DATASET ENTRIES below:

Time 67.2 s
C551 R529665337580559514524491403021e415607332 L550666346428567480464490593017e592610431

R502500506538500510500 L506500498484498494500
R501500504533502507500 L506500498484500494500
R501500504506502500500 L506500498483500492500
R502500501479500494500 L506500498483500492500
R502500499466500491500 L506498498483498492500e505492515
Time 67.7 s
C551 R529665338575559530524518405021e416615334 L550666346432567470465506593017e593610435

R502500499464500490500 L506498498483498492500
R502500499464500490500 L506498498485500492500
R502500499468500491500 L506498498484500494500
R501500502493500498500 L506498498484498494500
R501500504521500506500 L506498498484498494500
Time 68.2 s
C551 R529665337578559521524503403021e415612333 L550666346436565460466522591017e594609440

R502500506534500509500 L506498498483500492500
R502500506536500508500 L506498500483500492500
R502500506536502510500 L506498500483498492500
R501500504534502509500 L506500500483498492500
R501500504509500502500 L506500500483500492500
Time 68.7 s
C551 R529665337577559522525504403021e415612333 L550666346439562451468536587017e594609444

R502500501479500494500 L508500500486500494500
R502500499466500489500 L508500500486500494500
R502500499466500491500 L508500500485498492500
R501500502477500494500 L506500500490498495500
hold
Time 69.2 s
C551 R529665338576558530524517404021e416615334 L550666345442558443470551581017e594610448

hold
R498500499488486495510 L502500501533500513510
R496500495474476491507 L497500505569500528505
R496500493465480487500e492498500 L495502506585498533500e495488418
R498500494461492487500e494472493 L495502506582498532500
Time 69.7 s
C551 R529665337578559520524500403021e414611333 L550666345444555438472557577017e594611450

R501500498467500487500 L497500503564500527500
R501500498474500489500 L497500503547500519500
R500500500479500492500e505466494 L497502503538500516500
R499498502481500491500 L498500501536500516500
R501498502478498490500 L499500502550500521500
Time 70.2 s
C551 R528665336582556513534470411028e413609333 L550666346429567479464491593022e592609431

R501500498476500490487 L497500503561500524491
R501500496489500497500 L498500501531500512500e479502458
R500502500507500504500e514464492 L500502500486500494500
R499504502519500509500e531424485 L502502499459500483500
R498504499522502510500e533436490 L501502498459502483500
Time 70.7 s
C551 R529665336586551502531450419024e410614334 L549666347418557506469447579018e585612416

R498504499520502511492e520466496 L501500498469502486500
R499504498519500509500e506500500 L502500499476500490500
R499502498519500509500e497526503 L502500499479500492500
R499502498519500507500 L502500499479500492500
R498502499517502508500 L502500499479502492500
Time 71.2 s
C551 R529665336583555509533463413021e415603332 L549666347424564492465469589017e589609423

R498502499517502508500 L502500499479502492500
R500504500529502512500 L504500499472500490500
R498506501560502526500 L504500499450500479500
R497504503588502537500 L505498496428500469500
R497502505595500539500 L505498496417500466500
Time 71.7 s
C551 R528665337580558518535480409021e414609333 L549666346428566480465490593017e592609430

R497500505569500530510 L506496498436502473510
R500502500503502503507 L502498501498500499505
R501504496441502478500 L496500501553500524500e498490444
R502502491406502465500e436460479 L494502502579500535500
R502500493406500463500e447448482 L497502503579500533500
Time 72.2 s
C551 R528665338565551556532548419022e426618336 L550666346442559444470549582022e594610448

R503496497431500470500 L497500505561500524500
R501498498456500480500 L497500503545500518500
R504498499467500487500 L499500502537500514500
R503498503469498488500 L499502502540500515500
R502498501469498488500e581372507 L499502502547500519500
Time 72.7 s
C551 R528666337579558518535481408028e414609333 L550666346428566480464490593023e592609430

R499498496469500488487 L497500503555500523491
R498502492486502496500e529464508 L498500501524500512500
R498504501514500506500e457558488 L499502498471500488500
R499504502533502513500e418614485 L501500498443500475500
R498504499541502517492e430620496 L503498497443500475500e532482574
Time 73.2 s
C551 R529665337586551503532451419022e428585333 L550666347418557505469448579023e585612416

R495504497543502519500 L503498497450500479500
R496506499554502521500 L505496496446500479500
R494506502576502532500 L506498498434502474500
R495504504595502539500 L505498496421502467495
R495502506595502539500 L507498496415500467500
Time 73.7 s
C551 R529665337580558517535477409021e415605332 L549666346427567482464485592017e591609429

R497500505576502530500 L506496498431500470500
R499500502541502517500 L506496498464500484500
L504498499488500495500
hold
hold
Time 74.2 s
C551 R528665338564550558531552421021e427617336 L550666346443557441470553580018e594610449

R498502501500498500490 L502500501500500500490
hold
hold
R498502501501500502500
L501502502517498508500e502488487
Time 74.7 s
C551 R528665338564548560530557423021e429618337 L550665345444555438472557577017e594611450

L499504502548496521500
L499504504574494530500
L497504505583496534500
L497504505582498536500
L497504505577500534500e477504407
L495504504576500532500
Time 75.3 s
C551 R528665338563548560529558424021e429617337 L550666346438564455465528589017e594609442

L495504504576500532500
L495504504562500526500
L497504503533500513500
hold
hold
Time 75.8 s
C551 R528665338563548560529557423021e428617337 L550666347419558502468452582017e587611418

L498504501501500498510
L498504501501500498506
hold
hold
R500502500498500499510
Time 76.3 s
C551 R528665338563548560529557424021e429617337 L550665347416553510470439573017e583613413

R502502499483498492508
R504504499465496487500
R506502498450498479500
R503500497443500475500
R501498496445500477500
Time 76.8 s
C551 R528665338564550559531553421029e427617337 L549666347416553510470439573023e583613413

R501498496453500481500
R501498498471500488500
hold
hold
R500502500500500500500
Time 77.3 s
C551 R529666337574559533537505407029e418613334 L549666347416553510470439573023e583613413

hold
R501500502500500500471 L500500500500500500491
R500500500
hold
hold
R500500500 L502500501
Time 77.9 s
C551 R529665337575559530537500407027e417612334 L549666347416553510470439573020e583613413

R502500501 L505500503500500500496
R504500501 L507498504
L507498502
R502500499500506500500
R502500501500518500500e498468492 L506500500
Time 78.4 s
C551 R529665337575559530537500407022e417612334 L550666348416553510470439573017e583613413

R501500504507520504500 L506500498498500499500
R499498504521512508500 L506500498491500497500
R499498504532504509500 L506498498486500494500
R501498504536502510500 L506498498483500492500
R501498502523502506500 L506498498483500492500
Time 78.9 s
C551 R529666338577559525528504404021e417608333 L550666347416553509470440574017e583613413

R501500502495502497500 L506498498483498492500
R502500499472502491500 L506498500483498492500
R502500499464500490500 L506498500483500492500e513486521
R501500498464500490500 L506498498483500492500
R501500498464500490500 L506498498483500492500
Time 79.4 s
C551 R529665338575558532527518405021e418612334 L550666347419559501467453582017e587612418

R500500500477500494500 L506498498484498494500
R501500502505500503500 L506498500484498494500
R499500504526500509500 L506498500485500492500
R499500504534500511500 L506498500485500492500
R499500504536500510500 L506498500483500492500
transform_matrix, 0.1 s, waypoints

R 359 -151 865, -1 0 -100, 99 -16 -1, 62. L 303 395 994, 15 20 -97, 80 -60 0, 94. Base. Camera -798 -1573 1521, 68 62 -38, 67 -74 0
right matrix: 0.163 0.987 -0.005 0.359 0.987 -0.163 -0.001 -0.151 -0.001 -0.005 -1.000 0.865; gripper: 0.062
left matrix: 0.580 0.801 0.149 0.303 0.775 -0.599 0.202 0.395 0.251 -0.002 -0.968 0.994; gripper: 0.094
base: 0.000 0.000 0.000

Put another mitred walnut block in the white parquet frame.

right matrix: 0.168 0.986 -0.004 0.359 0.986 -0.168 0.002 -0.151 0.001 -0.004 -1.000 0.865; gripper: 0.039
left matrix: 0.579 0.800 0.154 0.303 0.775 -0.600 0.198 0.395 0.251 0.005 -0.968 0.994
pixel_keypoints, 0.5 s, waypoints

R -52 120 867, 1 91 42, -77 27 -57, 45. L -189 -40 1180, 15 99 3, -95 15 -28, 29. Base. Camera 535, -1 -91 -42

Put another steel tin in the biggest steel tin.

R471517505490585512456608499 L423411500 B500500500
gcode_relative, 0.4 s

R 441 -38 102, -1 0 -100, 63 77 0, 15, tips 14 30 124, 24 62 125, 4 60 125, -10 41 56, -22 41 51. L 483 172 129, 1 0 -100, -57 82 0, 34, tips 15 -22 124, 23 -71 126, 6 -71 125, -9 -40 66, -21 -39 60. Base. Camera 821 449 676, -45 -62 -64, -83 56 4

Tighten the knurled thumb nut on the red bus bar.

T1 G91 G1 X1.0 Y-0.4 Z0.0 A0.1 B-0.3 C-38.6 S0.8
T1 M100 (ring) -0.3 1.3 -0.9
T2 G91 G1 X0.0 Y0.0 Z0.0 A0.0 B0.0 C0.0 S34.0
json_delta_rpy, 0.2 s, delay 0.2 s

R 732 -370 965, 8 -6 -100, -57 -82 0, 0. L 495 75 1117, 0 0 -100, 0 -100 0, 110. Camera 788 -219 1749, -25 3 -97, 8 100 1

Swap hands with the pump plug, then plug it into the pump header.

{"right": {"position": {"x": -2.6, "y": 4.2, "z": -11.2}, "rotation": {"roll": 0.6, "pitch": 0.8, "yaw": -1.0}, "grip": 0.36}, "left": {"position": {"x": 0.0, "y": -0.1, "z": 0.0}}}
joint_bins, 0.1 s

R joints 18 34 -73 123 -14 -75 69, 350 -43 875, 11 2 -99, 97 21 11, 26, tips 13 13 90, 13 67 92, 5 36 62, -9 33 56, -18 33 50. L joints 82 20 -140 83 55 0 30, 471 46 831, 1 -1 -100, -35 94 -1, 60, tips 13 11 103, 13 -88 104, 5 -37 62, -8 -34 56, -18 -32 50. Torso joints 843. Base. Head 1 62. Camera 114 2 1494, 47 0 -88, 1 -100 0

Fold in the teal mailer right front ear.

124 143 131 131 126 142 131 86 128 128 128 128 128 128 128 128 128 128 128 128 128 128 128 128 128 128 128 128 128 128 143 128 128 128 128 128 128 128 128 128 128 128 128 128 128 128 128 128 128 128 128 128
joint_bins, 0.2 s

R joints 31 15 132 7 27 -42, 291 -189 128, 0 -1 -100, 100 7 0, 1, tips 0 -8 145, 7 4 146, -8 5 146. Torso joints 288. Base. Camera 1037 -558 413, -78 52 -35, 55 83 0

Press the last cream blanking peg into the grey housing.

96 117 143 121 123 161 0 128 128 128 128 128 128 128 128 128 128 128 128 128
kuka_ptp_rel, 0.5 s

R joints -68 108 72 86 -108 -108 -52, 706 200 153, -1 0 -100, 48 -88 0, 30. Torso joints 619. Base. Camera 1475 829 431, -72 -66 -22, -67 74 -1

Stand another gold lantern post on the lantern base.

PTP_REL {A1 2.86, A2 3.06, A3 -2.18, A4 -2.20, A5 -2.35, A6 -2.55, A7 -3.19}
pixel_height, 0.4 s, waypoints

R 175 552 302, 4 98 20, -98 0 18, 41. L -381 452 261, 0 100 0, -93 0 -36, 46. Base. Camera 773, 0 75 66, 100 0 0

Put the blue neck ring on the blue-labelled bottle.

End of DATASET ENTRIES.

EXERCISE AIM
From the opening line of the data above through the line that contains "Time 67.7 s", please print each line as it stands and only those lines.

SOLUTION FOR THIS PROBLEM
Time 67.2 s
C551 R529665337580559514524491403021e415607332 L550666346428567480464490593017e592610431

R502500506538500510500 L506500498484498494500
R501500504533502507500 L506500498484500494500
R501500504506502500500 L506500498483500492500
R502500501479500494500 L506500498483500492500
R502500499466500491500 L506498498483498492500e505492515
Time 67.7 s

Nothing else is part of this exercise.